No-one cares about your gap-year

A gap year is just a twelve month course in being a prick, writes STEVE WRIGHT


Some people who took a gap year will have good anecdotes; that’s just probability. So if you got mauled by a bull in Spain, or got kidnapped by pirates in Somalia then congratulations on a fruitful year of formative experience. However, if, like the rest of us, your anecdotes are about as edifying as listening to traffic. Please stop repeating them.

And that is the issue. I am ambivalent about Gap Years. But, like the rest of the population, I can’t stand hearing about the same year of mediocrity day after day after day. And repetitive anecdotes and tenuously tangential statements that start, ‘this reminds me of this one time, on my gap year’ are annoying; but they are the tip of the gappy iceberg.

It only tastes authentic with an Instagram filter.

There’s also the obsession with gap year stash. I don’t care if you have a ring from a mountain temple in the middle of god knows where in Tibet. I do care if you mention it every time I see you. And you don’t need to wear that Himalya 2013 Trecking T-Shirt every other evening either. Another symptom of post-gapyear-verbal diarrhoea is a whimsical staring into the distance or stamping of a foot followed by ‘I just wish I was back on my Gap Year.’ You wish you weren’t in a place where you had to work everyday and could mess about with time on your hands and probably get a sun tan. Congratulations, you are on a par with the rest of sane humanity.

Then there’s the most irritating. The post gap year culinary conversion. This generally manifests itself in one of two ways. The ‘I just suddenly saw everything again for the first time so I became a vegan/vegetarian/pescetarian/frutarian/etc/’ This is harmless enough. Unless, as discussed above, they insist on brining it up every time they cram their mouth with cous-cous or stare dolefully at a bacon sandwich.

Phallus wielding Buddhas. An essential gap year component.
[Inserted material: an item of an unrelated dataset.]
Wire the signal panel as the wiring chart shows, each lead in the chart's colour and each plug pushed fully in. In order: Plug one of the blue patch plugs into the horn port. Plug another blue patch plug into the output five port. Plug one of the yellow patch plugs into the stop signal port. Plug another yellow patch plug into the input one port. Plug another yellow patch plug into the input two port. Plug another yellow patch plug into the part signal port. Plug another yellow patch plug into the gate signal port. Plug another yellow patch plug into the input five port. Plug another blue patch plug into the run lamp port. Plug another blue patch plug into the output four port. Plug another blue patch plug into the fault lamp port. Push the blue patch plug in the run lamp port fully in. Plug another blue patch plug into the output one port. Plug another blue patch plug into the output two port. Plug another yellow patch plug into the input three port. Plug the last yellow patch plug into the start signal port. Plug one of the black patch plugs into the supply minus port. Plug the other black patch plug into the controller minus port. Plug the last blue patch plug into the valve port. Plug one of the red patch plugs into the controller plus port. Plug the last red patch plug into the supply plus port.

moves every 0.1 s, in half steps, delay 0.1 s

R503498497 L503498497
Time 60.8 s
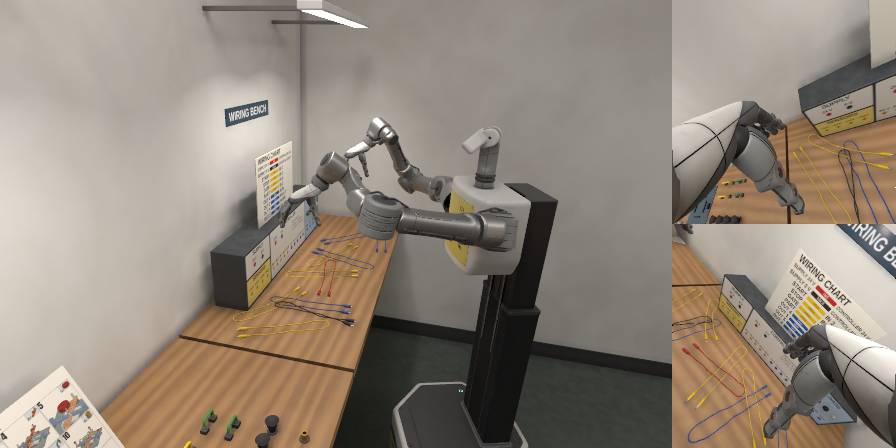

The second culinary conversion is what I shall term the ‘meh attitude’. There is nothing more irritating than going for a curry or chinese (insert any other foreign food stuff here for the sake of political correctness) and hearing, ‘this is pretty good; but you should try these when are they made properly- on my gap year they were amazing, and they were so cheap, and..’ At this point I politely excuse myself and go to vomit in the toilet. A toilet that was no doubt infinitely more interesting on your Gap Year.